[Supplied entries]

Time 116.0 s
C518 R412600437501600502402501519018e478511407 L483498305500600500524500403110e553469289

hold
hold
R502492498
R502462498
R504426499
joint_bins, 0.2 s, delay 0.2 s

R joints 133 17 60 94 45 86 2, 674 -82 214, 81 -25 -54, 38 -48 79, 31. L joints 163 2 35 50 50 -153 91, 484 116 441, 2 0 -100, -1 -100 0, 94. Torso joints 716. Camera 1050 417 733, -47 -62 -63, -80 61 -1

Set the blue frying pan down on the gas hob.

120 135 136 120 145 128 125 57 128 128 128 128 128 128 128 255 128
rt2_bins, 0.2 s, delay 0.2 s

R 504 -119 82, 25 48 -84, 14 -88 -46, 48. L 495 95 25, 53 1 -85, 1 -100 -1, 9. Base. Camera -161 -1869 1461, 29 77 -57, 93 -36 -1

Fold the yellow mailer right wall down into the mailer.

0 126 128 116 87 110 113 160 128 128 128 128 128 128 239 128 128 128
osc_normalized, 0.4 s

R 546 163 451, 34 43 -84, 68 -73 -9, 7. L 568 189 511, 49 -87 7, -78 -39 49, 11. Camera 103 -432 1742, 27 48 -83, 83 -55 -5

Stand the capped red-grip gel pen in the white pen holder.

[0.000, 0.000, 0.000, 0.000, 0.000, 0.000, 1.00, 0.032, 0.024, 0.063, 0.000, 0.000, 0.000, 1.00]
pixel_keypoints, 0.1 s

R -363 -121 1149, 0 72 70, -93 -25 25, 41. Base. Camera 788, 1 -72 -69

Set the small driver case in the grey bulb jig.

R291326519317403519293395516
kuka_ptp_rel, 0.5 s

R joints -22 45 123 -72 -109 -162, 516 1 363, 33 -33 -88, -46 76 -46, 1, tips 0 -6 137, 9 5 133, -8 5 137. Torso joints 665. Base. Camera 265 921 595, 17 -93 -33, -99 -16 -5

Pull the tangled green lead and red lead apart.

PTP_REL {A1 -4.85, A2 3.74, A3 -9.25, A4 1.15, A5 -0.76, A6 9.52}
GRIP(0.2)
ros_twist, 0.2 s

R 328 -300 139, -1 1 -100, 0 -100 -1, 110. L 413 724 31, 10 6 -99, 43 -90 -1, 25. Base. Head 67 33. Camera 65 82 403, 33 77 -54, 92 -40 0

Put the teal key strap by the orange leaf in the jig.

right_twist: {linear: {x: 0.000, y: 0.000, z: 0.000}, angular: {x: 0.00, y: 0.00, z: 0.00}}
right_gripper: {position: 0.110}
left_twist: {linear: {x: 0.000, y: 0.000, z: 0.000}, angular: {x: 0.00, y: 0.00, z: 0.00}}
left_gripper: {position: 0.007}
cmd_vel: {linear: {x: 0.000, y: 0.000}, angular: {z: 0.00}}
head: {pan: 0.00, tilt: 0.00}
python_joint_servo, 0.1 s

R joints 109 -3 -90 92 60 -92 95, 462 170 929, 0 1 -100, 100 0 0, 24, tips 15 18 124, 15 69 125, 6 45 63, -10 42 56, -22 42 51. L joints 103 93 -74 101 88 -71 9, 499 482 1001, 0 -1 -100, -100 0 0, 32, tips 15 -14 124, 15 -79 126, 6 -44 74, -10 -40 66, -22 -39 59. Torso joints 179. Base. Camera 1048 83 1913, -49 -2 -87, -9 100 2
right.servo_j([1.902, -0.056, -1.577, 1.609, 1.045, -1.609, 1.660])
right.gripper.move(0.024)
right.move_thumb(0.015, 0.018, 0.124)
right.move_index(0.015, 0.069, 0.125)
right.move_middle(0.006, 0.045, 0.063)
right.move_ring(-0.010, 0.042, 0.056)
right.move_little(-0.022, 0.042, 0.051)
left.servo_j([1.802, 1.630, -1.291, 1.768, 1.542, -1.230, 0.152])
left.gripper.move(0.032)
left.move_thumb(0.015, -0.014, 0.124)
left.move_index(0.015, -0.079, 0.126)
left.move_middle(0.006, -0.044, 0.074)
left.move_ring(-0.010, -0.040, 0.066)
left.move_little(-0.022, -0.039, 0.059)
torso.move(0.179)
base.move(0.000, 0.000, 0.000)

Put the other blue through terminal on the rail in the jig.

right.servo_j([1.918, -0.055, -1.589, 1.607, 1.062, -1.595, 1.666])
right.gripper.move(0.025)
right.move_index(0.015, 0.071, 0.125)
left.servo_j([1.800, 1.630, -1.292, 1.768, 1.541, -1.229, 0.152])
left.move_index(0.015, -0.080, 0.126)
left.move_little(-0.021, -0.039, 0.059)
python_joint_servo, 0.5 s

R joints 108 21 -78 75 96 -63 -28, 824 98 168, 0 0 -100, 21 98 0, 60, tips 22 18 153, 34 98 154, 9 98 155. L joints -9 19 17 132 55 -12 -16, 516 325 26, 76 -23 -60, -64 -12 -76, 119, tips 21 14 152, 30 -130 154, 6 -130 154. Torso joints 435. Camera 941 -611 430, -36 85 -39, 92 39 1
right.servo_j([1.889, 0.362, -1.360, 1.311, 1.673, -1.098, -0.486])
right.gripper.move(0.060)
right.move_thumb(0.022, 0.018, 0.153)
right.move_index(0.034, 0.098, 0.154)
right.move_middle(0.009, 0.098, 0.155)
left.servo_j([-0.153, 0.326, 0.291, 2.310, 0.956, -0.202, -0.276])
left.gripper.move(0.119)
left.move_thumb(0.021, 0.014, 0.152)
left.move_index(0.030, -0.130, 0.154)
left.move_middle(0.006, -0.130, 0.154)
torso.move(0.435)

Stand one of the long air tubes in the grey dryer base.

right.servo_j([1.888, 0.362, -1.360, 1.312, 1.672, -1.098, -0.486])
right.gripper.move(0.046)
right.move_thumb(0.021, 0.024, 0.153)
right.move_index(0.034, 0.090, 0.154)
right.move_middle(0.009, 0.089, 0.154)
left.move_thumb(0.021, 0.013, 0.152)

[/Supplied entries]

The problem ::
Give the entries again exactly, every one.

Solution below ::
Time 116.0 s
C518 R412600437501600502402501519018e478511407 L483498305500600500524500403110e553469289

hold
hold
R502492498
R502462498
R504426499
joint_bins, 0.2 s, delay 0.2 s

R joints 133 17 60 94 45 86 2, 674 -82 214, 81 -25 -54, 38 -48 79, 31. L joints 163 2 35 50 50 -153 91, 484 116 441, 2 0 -100, -1 -100 0, 94. Torso joints 716. Camera 1050 417 733, -47 -62 -63, -80 61 -1

Set the blue frying pan down on the gas hob.

120 135 136 120 145 128 125 57 128 128 128 128 128 128 128 255 128
rt2_bins, 0.2 s, delay 0.2 s

R 504 -119 82, 25 48 -84, 14 -88 -46, 48. L 495 95 25, 53 1 -85, 1 -100 -1, 9. Base. Camera -161 -1869 1461, 29 77 -57, 93 -36 -1

Fold the yellow mailer right wall down into the mailer.

0 126 128 116 87 110 113 160 128 128 128 128 128 128 239 128 128 128
osc_normalized, 0.4 s

R 546 163 451, 34 43 -84, 68 -73 -9, 7. L 568 189 511, 49 -87 7, -78 -39 49, 11. Camera 103 -432 1742, 27 48 -83, 83 -55 -5

Stand the capped red-grip gel pen in the white pen holder.

[0.000, 0.000, 0.000, 0.000, 0.000, 0.000, 1.00, 0.032, 0.024, 0.063, 0.000, 0.000, 0.000, 1.00]
pixel_keypoints, 0.1 s

R -363 -121 1149, 0 72 70, -93 -25 25, 41. Base. Camera 788, 1 -72 -69

Set the small driver case in the grey bulb jig.

R291326519317403519293395516
kuka_ptp_rel, 0.5 s

R joints -22 45 123 -72 -109 -162, 516 1 363, 33 -33 -88, -46 76 -46, 1, tips 0 -6 137, 9 5 133, -8 5 137. Torso joints 665. Base. Camera 265 921 595, 17 -93 -33, -99 -16 -5

Pull the tangled green lead and red lead apart.

PTP_REL {A1 -4.85, A2 3.74, A3 -9.25, A4 1.15, A5 -0.76, A6 9.52}
GRIP(0.2)
ros_twist, 0.2 s

R 328 -300 139, -1 1 -100, 0 -100 -1, 110. L 413 724 31, 10 6 -99, 43 -90 -1, 25. Base. Head 67 33. Camera 65 82 403, 33 77 -54, 92 -40 0

Put the teal key strap by the orange leaf in the jig.

right_twist: {linear: {x: 0.000, y: 0.000, z: 0.000}, angular: {x: 0.00, y: 0.00, z: 0.00}}
right_gripper: {position: 0.110}
left_twist: {linear: {x: 0.000, y: 0.000, z: 0.000}, angular: {x: 0.00, y: 0.00, z: 0.00}}
left_gripper: {position: 0.007}
cmd_vel: {linear: {x: 0.000, y: 0.000}, angular: {z: 0.00}}
head: {pan: 0.00, tilt: 0.00}
python_joint_servo, 0.1 s

R joints 109 -3 -90 92 60 -92 95, 462 170 929, 0 1 -100, 100 0 0, 24, tips 15 18 124, 15 69 125, 6 45 63, -10 42 56, -22 42 51. L joints 103 93 -74 101 88 -71 9, 499 482 1001, 0 -1 -100, -100 0 0, 32, tips 15 -14 124, 15 -79 126, 6 -44 74, -10 -40 66, -22 -39 59. Torso joints 179. Base. Camera 1048 83 1913, -49 -2 -87, -9 100 2
right.servo_j([1.902, -0.056, -1.577, 1.609, 1.045, -1.609, 1.660])
right.gripper.move(0.024)
right.move_thumb(0.015, 0.018, 0.124)
right.move_index(0.015, 0.069, 0.125)
right.move_middle(0.006, 0.045, 0.063)
right.move_ring(-0.010, 0.042, 0.056)
right.move_little(-0.022, 0.042, 0.051)
left.servo_j([1.802, 1.630, -1.291, 1.768, 1.542, -1.230, 0.152])
left.gripper.move(0.032)
left.move_thumb(0.015, -0.014, 0.124)
left.move_index(0.015, -0.079, 0.126)
left.move_middle(0.006, -0.044, 0.074)
left.move_ring(-0.010, -0.040, 0.066)
left.move_little(-0.022, -0.039, 0.059)
torso.move(0.179)
base.move(0.000, 0.000, 0.000)

Put the other blue through terminal on the rail in the jig.

right.servo_j([1.918, -0.055, -1.589, 1.607, 1.062, -1.595, 1.666])
right.gripper.move(0.025)
right.move_index(0.015, 0.071, 0.125)
left.servo_j([1.800, 1.630, -1.292, 1.768, 1.541, -1.229, 0.152])
left.move_index(0.015, -0.080, 0.126)
left.move_little(-0.021, -0.039, 0.059)
python_joint_servo, 0.5 s

R joints 108 21 -78 75 96 -63 -28, 824 98 168, 0 0 -100, 21 98 0, 60, tips 22 18 153, 34 98 154, 9 98 155. L joints -9 19 17 132 55 -12 -16, 516 325 26, 76 -23 -60, -64 -12 -76, 119, tips 21 14 152, 30 -130 154, 6 -130 154. Torso joints 435. Camera 941 -611 430, -36 85 -39, 92 39 1
right.servo_j([1.889, 0.362, -1.360, 1.311, 1.673, -1.098, -0.486])
right.gripper.move(0.060)
right.move_thumb(0.022, 0.018, 0.153)
right.move_index(0.034, 0.098, 0.154)
right.move_middle(0.009, 0.098, 0.155)
left.servo_j([-0.153, 0.326, 0.291, 2.310, 0.956, -0.202, -0.276])
left.gripper.move(0.119)
left.move_thumb(0.021, 0.014, 0.152)
left.move_index(0.030, -0.130, 0.154)
left.move_middle(0.006, -0.130, 0.154)
torso.move(0.435)

Stand one of the long air tubes in the grey dryer base.

right.servo_j([1.888, 0.362, -1.360, 1.312, 1.672, -1.098, -0.486])
right.gripper.move(0.046)
right.move_thumb(0.021, 0.024, 0.153)
right.move_index(0.034, 0.090, 0.154)
right.move_middle(0.009, 0.089, 0.154)
left.move_thumb(0.021, 0.013, 0.152)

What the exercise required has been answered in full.